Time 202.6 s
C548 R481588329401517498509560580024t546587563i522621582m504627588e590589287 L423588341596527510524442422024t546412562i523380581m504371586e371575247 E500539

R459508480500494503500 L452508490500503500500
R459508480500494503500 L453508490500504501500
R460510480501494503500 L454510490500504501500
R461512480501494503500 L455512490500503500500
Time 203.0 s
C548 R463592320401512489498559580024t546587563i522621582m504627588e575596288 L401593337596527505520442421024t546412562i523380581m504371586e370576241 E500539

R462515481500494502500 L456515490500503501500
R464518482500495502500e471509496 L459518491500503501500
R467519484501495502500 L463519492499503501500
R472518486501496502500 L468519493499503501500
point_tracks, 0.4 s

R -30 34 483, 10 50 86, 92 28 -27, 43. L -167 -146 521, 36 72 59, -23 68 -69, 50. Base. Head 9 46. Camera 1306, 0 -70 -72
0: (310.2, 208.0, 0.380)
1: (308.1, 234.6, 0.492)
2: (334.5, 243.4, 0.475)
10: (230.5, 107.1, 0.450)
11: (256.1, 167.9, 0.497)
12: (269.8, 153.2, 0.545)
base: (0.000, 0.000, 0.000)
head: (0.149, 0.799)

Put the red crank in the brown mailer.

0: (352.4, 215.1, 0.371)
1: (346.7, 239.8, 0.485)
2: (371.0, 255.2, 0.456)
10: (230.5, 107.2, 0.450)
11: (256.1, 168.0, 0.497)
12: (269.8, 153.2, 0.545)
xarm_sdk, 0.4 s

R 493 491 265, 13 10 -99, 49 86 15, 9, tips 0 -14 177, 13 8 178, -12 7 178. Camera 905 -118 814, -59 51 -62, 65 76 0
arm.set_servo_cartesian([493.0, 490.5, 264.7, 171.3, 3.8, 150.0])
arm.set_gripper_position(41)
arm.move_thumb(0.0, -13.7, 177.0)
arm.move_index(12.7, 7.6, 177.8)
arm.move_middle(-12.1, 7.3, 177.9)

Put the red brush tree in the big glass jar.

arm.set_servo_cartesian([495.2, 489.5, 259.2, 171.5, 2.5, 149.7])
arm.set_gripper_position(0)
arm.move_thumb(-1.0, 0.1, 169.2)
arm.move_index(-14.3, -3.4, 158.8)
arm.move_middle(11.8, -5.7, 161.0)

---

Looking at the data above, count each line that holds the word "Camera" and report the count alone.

2